Freud explica.
A psicanalise de um anúncio de
jornal, por Garcia Moreno, médico sergipano, já falecido.
O anúncio pela imprensa e pelo
rádio é objeto de uma atividade especializada, onde os conhecimentos da
psicologia têm ampla aplicação. Dizia Garcia Moreno: “O racional e o afetivo, a
sugestão e a convicção, tem o seu lugar próprio, a convocação estratégica, na
redação de um anúncio.
Garcia Moreno, ia mais longe:
O publicitário fita o mundo
subterrâneo do sentimento e das tendências instintivas para impor, de maneira
certa e segura, quase irracional, automática, com o império de um estimulo
associativo, a sugestão útil e calculada.
Quem quiser que manuseie as
revistas ilustradas deste doce mês de dezembro, mês dos presentes e dos
orçamentos atomizados, e veja as seduções psicológicas dos anúncios.

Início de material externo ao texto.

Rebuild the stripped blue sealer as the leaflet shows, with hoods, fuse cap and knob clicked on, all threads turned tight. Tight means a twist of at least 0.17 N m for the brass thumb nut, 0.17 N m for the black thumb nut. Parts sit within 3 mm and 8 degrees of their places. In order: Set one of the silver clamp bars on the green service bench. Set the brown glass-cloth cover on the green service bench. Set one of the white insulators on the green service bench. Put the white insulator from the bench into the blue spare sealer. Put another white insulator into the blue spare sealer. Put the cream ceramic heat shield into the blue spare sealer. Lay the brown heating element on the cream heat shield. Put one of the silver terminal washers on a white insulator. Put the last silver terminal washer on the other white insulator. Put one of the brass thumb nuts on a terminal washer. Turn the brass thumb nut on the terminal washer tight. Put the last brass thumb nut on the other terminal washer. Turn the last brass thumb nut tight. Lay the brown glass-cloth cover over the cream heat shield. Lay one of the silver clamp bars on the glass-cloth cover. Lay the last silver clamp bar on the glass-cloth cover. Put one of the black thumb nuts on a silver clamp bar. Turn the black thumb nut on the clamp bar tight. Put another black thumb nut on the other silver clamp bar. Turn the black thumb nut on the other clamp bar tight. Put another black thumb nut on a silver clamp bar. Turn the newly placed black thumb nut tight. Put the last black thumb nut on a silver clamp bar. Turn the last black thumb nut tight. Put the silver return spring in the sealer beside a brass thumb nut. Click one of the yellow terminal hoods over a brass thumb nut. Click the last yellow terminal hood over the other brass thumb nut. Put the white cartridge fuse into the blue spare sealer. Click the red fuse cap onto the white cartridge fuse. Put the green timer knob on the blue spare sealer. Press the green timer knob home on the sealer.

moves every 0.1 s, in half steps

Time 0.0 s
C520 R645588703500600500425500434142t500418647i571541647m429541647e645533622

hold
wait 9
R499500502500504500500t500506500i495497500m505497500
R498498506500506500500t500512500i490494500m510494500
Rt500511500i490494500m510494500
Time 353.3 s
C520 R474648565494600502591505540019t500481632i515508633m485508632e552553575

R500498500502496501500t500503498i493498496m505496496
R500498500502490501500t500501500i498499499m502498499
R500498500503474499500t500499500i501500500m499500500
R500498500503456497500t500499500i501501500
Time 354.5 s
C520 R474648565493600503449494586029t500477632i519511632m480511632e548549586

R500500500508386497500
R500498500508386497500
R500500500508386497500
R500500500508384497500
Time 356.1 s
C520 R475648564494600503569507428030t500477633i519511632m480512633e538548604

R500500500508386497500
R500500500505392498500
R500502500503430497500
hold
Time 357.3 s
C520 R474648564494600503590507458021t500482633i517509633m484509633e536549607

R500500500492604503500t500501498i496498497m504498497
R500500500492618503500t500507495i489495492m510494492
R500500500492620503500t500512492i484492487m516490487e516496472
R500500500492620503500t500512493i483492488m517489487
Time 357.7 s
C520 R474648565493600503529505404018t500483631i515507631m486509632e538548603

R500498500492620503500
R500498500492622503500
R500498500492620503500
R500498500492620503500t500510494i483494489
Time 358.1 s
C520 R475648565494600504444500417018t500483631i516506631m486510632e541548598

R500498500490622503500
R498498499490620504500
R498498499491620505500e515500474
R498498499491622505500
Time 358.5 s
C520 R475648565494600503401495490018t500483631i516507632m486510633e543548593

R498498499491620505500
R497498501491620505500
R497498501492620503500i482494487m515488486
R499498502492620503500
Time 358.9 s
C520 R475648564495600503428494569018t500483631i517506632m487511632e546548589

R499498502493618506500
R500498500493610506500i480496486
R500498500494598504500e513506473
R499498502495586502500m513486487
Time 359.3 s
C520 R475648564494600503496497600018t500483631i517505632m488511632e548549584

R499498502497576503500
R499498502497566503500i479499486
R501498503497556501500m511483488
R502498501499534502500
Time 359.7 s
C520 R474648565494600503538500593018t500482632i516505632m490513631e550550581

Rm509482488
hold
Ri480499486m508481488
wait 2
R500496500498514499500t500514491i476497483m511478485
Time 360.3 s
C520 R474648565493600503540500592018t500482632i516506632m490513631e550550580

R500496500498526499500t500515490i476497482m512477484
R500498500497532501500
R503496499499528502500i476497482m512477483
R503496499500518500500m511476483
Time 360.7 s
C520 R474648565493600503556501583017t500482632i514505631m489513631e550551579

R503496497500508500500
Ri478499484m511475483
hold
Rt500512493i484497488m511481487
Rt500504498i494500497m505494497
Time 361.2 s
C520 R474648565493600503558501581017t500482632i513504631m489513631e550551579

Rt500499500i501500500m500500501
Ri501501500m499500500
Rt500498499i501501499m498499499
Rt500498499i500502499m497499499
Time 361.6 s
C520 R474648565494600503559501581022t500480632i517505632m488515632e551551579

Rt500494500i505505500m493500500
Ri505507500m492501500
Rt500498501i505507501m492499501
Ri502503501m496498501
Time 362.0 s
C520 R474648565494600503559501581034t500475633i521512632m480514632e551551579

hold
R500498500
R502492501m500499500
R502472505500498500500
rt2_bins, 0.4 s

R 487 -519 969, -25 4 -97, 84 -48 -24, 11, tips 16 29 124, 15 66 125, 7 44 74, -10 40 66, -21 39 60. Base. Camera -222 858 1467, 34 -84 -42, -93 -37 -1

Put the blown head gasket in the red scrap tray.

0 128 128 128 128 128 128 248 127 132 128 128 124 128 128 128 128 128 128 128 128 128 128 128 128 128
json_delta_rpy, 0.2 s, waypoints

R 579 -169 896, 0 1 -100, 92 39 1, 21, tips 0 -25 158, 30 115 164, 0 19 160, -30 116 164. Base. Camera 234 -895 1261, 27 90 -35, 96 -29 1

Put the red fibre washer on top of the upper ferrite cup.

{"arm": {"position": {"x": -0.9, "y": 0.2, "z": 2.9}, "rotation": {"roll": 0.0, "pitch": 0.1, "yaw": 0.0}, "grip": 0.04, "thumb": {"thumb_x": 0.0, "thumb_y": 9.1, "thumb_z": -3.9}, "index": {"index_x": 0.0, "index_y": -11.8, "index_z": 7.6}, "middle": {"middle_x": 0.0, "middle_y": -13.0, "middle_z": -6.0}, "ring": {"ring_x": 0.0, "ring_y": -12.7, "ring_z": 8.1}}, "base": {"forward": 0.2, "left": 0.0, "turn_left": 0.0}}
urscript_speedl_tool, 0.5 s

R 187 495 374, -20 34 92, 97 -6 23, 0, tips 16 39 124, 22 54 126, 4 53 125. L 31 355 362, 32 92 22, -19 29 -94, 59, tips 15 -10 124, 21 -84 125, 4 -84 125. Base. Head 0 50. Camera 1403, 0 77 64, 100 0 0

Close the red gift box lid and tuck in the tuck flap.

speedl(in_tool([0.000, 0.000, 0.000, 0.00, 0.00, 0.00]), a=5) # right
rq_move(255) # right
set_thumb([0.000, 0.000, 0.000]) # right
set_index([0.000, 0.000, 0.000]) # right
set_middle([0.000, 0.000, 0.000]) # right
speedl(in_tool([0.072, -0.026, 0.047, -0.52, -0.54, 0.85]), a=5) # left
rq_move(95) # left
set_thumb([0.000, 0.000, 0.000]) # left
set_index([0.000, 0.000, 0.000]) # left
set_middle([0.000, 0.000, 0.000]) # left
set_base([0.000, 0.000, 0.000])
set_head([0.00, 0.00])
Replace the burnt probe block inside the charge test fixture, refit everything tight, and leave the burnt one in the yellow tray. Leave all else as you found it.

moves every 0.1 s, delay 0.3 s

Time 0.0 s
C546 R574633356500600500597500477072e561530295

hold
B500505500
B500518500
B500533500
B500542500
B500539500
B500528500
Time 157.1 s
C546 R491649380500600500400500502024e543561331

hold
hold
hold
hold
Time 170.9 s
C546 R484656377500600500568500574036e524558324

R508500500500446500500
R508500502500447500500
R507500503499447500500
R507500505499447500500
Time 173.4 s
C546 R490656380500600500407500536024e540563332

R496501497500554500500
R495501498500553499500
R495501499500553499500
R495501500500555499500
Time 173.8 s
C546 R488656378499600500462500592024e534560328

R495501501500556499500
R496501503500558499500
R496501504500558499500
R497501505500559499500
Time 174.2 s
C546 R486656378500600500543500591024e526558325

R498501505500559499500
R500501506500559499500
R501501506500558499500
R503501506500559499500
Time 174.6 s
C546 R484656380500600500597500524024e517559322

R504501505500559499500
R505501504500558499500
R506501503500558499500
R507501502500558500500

Mas não é tais anúncios que ele
analisava, eles são evidentes, não demandam a ginástica mental de uma
psicanálise.
Já o anúncio abaixo é mais
discreto.
O.M.L.
“Não decepador de boca, por ser
consciente nos serviços de clínica dentária. Especialista no aproveitamento dos
dentes, inclusive os condenados ao boticão e a lata do lixo, com rara exceção.
Não pagará um centavo, se o trabalho de clínica ou prótese não for perfeito.”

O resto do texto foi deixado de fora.